О том, что произошла беда, Айрис догадалась первой, — но только во время последнего танца. Когда руки Кийку легли на ее плечи, — она забыла обо всем, — кроме его, — и себя!.. И не видела ничего, кроме его глаз, не чувствовала ничего, кроме его рук, пока не кончился этот танец!Да и о чем могла она беспокоиться? Мал и Нава?Конечно, они тут же, где-то рядом!..
Тень беспокойства пришла, когда они, держась за руки, ждали начала последнего танца... Шепоток. И она услышала, о чем шепчутся! Не поверила: нелепо! Но... во время последнего танца стала высматривать Мала и Наву.
Их не было! Круг проходил за кругом, — а их не было!
Кийку что-то почувствовал: слегка сжались руки, и в глазах появился вопрос... Айрис улыбнулась ему, давно любимому, — и подхватила напев... Потом, потом!..

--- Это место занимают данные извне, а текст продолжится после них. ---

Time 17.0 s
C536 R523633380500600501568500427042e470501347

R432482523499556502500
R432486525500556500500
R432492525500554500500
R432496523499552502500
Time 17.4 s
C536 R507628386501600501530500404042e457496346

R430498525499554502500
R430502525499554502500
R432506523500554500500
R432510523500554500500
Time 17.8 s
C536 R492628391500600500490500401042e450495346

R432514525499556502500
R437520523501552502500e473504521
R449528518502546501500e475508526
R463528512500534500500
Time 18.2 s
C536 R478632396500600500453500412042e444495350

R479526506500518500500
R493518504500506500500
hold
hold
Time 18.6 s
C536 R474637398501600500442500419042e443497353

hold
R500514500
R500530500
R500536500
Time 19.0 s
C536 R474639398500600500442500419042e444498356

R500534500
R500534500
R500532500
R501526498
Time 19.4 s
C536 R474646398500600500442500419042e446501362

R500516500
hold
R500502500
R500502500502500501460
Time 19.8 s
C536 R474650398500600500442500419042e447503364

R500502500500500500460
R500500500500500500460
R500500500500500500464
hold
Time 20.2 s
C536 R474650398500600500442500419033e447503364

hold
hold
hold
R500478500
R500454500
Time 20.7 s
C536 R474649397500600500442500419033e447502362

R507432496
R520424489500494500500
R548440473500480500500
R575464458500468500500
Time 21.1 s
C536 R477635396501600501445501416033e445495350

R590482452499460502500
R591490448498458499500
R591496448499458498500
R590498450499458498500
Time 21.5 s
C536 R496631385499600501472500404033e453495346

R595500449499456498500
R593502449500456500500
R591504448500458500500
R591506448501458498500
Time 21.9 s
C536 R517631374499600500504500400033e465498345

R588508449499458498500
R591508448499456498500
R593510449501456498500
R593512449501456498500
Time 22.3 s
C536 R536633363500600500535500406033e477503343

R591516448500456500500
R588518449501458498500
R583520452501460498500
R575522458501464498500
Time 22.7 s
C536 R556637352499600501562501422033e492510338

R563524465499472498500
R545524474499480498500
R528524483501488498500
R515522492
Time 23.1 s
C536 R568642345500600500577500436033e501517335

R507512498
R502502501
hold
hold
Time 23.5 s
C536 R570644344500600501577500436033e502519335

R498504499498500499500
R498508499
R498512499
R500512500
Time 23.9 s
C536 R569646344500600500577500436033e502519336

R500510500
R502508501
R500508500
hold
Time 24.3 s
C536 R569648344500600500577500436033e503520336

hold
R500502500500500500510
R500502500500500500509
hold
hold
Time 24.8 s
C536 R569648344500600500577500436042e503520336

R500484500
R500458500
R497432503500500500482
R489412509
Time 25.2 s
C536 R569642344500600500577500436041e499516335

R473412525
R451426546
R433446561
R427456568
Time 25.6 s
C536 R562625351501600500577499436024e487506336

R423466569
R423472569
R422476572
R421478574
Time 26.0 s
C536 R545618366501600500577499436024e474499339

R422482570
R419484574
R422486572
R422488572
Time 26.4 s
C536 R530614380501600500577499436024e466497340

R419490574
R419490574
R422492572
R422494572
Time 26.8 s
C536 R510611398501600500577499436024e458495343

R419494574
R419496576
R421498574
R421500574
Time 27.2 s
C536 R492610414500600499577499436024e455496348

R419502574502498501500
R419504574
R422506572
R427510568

Потом, когда вождь, ее отец, отпускал духов и сжигал Священный барабан, Кийку понял и сам: что-то случилось! Держа обеими руками Священный инструмент, Арго произносил заклинания почти вслух, и странным было его лицо; совсем не похожим на то, в которое вглядывался Кийку в начале празднества. Вождь был еще наполовину там, — в Мире духов, и, видимо, что-то необычное, что-то тревожное происходило в Том Мире... Барабан, упавший на догорающие угли Большого костра, долго не хотел гореть; огонь словно отступил от него. Наконец по деревянной основе побежал язычок пламени; один... другой... Огонь охватил его, — и кожа, обтягивающая Священный инструмент, лопнула со страшным звуком, прокатившимся эхом по березняку, отразившимся от Большой воды. Из самой его сердцевины вырвался сноп искр и, закрутившись спиралью, взмыл к звездам...
В общем, все, как у нас: и подарки, и пир горой, и игры, и пляски, и веселье, и радость, и горе — особенно, когда сбегает жених. Разница в формах и деталях, но не в сути обряда. Вот только духов веселья мы обычно не призываем. Ограничиваемся водкой.